Here's a little back story, when I was dating my ex she was obsessed with her own ex...desperately still in love. She subconsciously compared me to him and probably expected me to be him. I should have seen the warning signs (I'm ashamed to say there were plenty) and packed my bags sooner.

 

Thankfully we weren't together for a great deal of time and it didn't get too serious. But that relationship has scarred me a little bit/a lot and now I cannot stand hearing about ex's or knowing anything about them; what they look like, their name etc etc.

 

This brings me to my current dilemma, my current girlfriend and I have been dating for coming up to 2 years now and things have been great so far. But the other day in work one of the guys was facebooking her, not being fb friends he couldn't see many photos. So it didn't take long for old photos to crop up and you guessed it: photos of her and her ex.

 

I felt sick. And being the master of my own downfall that I am; I looked myself (later that night).

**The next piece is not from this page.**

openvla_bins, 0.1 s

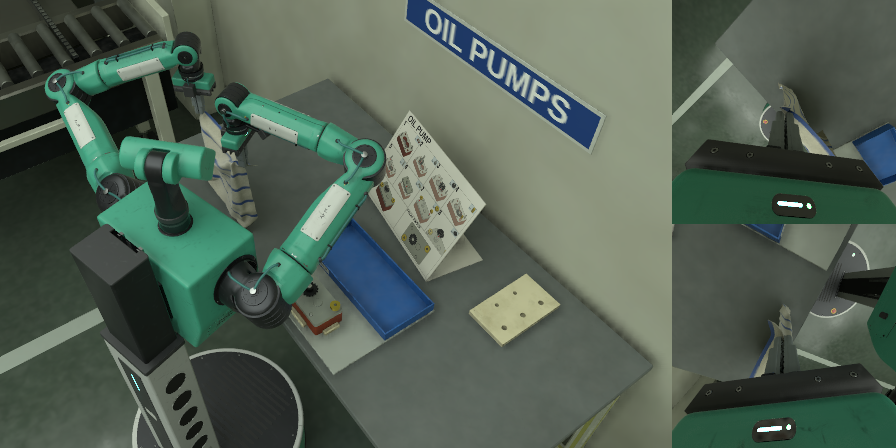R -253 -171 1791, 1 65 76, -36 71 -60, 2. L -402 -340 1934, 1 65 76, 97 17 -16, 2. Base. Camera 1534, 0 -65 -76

I felt as sick as I do writing this, I'd seen enough and stopped.

 

I'm now in limbo trying to decide whether I should mention anything to my gf.

 

It bothers me, but it's just her passed. It's probably just something she hasn't thought about, but I deleted mine.

 

Their relationship didn't end on good terms, so why would she want any reminder of it. She hates him enough to delete him as a friend and throw all the physical reminders.

 

I'm not 'that' guy, the controlling boyfriend. I want to be the mature guy who says 'the past is the past, deleting photo's won't change anything'. But this is the 3rd time in a week it's eaten me up!

 

Please someone throw me a line! Tell me I'm being stupid?

 

Thanks for reading!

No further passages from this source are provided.